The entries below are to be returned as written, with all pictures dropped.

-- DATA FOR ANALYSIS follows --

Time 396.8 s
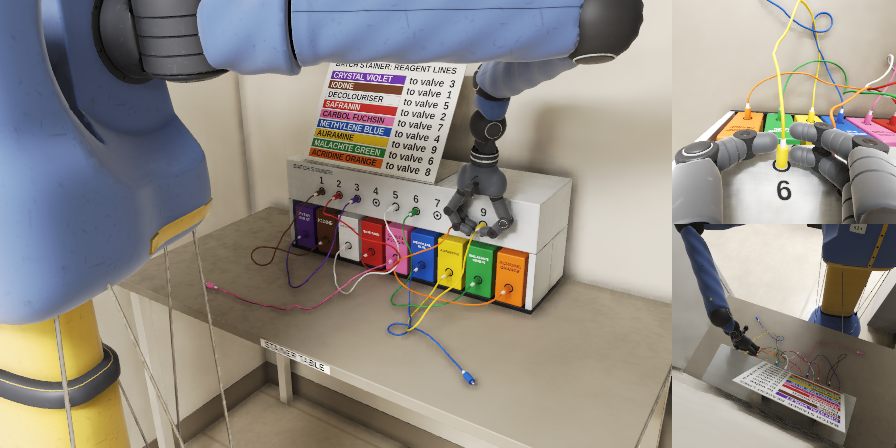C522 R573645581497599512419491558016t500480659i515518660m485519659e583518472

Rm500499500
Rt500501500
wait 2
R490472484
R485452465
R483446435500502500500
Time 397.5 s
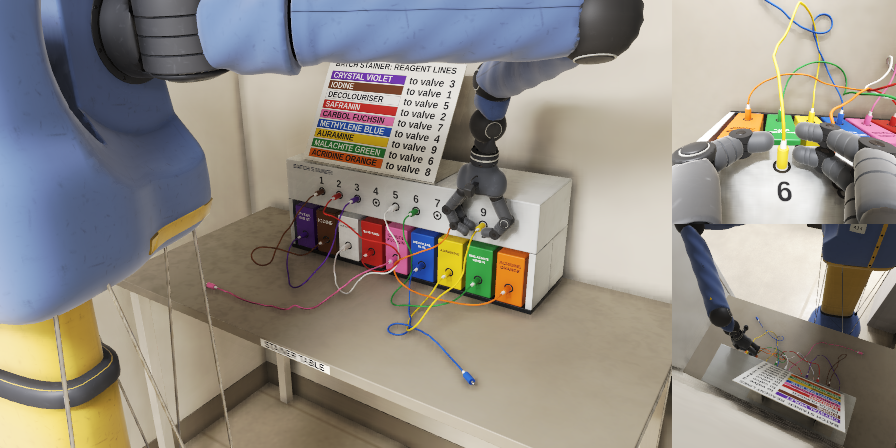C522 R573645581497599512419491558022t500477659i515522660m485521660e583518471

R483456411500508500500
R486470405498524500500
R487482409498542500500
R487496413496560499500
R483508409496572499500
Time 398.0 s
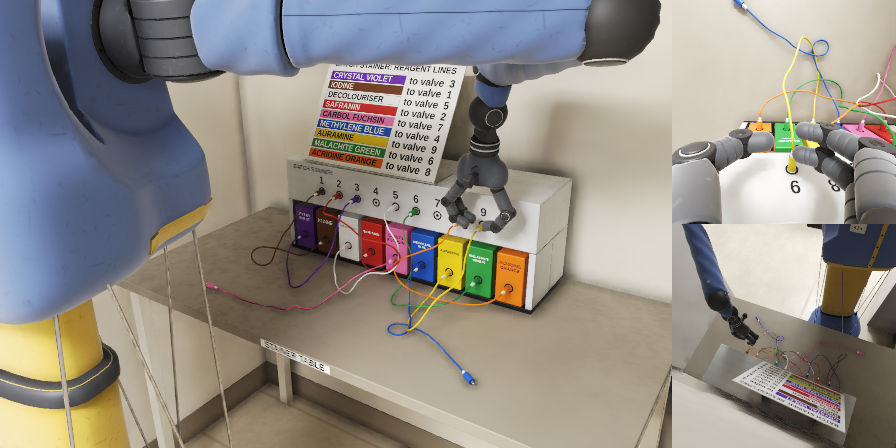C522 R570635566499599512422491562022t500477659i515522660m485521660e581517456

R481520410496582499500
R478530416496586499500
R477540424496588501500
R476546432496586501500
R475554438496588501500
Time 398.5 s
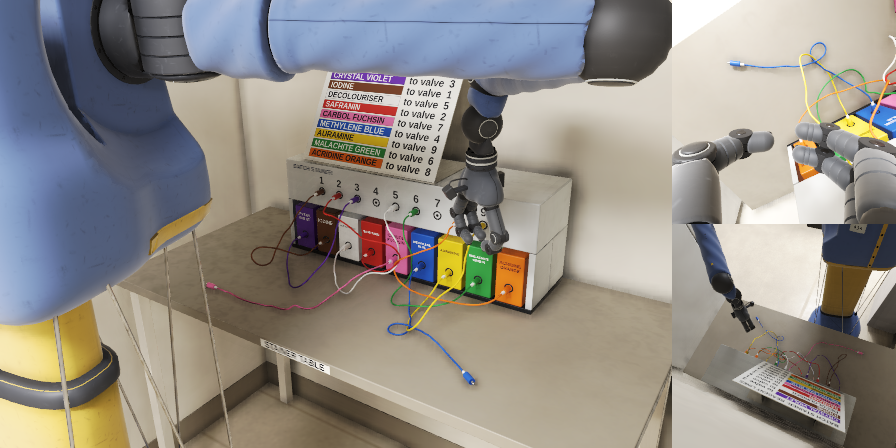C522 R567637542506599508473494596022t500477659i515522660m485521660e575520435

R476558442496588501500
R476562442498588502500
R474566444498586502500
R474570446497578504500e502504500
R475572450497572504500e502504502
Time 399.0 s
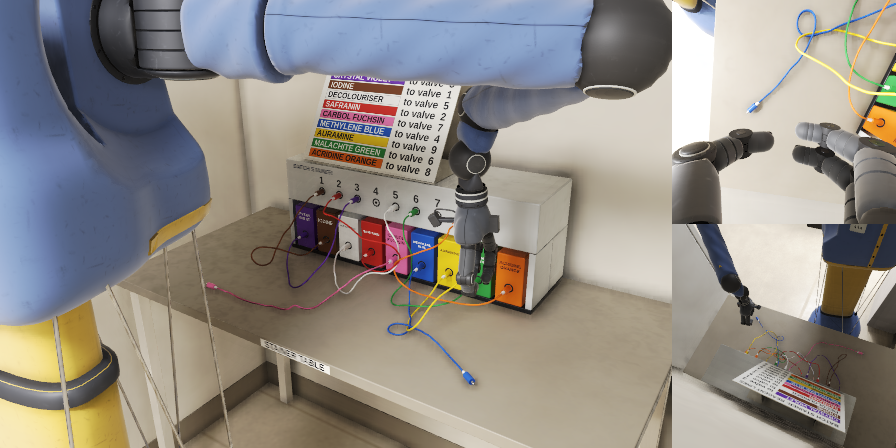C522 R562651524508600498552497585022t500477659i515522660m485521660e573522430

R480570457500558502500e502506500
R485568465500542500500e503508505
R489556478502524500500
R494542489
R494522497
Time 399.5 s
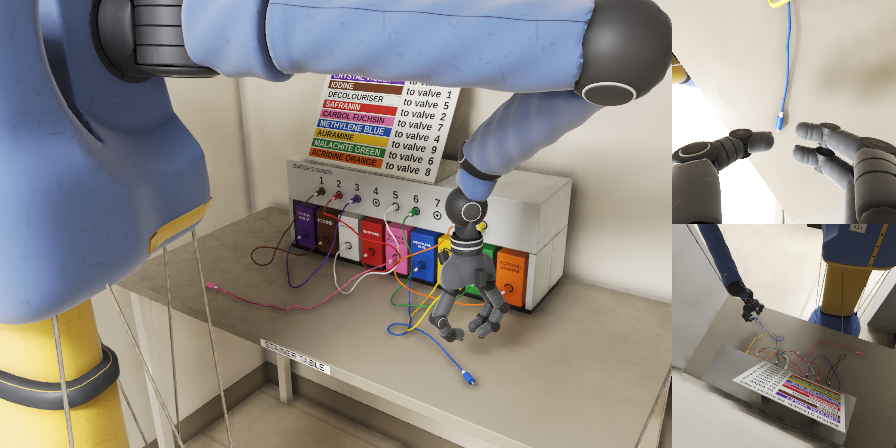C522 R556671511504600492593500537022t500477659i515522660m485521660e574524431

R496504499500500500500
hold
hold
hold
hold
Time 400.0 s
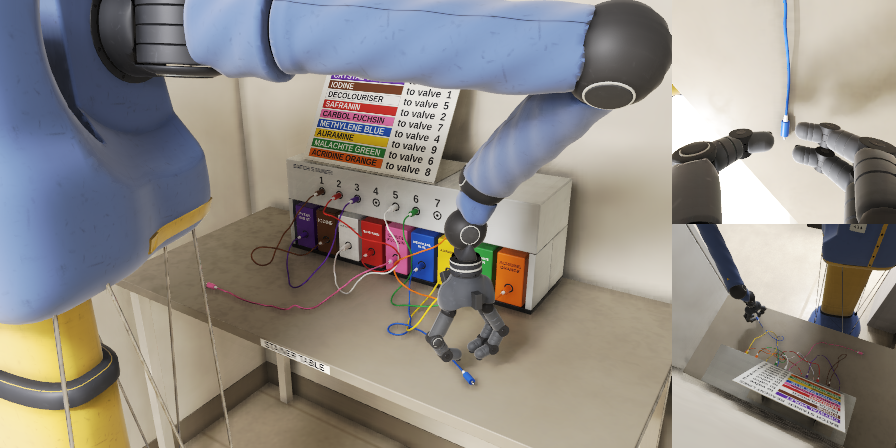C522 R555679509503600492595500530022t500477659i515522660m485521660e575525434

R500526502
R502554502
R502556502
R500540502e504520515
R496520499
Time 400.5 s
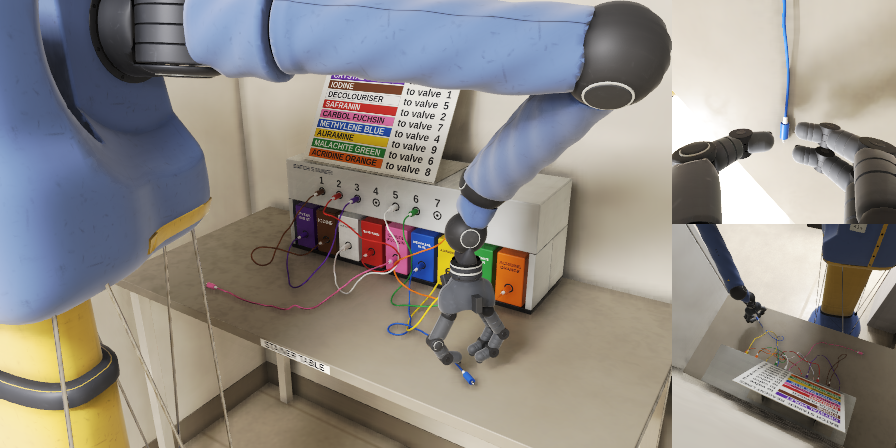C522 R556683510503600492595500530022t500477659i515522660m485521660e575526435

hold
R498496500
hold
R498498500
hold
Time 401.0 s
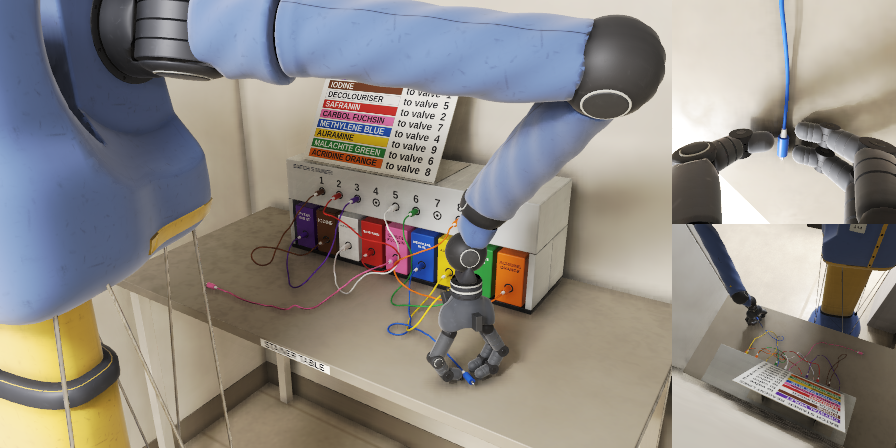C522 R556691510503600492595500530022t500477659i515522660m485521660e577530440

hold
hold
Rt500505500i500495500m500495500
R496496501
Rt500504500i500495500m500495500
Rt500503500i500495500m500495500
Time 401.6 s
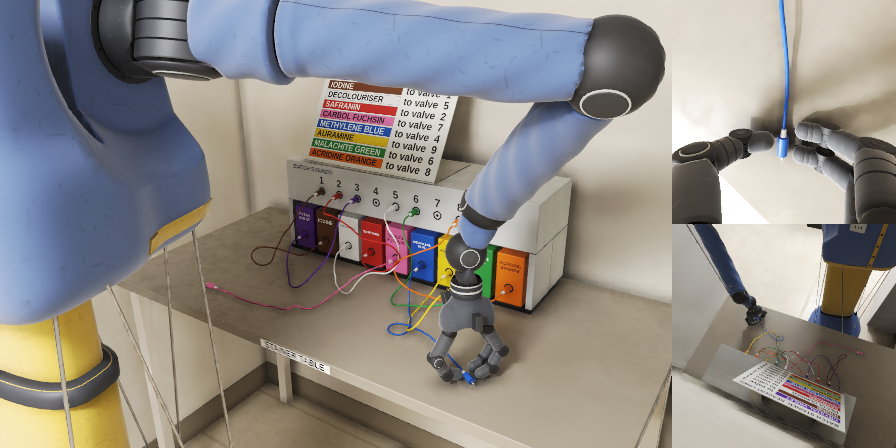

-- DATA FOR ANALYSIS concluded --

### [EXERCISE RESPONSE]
Time 396.8 s
C522 R573645581497599512419491558016t500480659i515518660m485519659e583518472

Rm500499500
Rt500501500
wait 2
R490472484
R485452465
R483446435500502500500
Time 397.5 s
C522 R573645581497599512419491558022t500477659i515522660m485521660e583518471

R483456411500508500500
R486470405498524500500
R487482409498542500500
R487496413496560499500
R483508409496572499500
Time 398.0 s
C522 R570635566499599512422491562022t500477659i515522660m485521660e581517456

R481520410496582499500
R478530416496586499500
R477540424496588501500
R476546432496586501500
R475554438496588501500
Time 398.5 s
C522 R567637542506599508473494596022t500477659i515522660m485521660e575520435

R476558442496588501500
R476562442498588502500
R474566444498586502500
R474570446497578504500e502504500
R475572450497572504500e502504502
Time 399.0 s
C522 R562651524508600498552497585022t500477659i515522660m485521660e573522430

R480570457500558502500e502506500
R485568465500542500500e503508505
R489556478502524500500
R494542489
R494522497
Time 399.5 s
C522 R556671511504600492593500537022t500477659i515522660m485521660e574524431

R496504499500500500500
hold
hold
hold
hold
Time 400.0 s
C522 R555679509503600492595500530022t500477659i515522660m485521660e575525434

R500526502
R502554502
R502556502
R500540502e504520515
R496520499
Time 400.5 s
C522 R556683510503600492595500530022t500477659i515522660m485521660e575526435

hold
R498496500
hold
R498498500
hold
Time 401.0 s
C522 R556691510503600492595500530022t500477659i515522660m485521660e577530440

hold
hold
Rt500505500i500495500m500495500
R496496501
Rt500504500i500495500m500495500
Rt500503500i500495500m500495500
Time 401.6 s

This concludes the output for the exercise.